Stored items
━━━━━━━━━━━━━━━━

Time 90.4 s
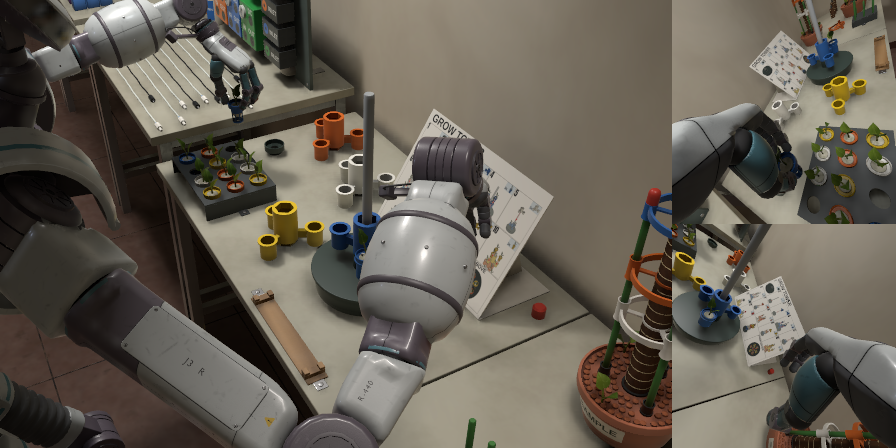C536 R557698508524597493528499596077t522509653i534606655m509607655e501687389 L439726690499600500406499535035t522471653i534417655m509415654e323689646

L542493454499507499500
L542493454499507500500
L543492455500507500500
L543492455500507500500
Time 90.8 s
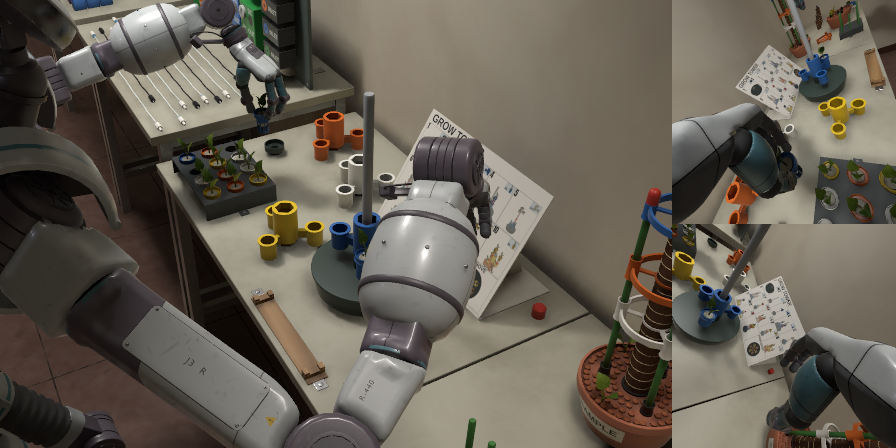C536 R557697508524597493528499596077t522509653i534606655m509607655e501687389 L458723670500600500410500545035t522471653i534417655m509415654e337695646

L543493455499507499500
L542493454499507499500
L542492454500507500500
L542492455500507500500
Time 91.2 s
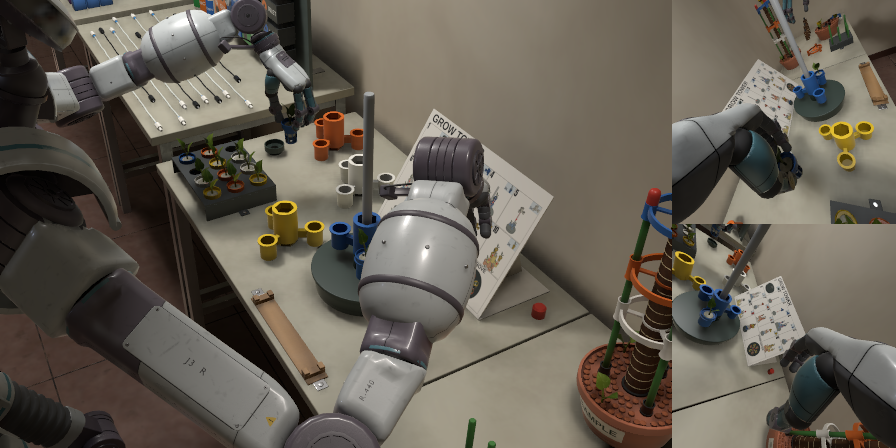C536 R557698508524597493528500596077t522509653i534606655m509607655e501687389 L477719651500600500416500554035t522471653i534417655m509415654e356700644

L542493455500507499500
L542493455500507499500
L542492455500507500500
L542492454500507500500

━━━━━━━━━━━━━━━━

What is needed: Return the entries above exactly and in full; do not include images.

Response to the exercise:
Time 90.4 s
C536 R557698508524597493528499596077t522509653i534606655m509607655e501687389 L439726690499600500406499535035t522471653i534417655m509415654e323689646

L542493454499507499500
L542493454499507500500
L543492455500507500500
L543492455500507500500
Time 90.8 s
C536 R557697508524597493528499596077t522509653i534606655m509607655e501687389 L458723670500600500410500545035t522471653i534417655m509415654e337695646

L543493455499507499500
L542493454499507499500
L542492454500507500500
L542492455500507500500
Time 91.2 s
C536 R557698508524597493528500596077t522509653i534606655m509607655e501687389 L477719651500600500416500554035t522471653i534417655m509415654e356700644

L542493455500507499500
L542493455500507499500
L542492455500507500500
L542492454500507500500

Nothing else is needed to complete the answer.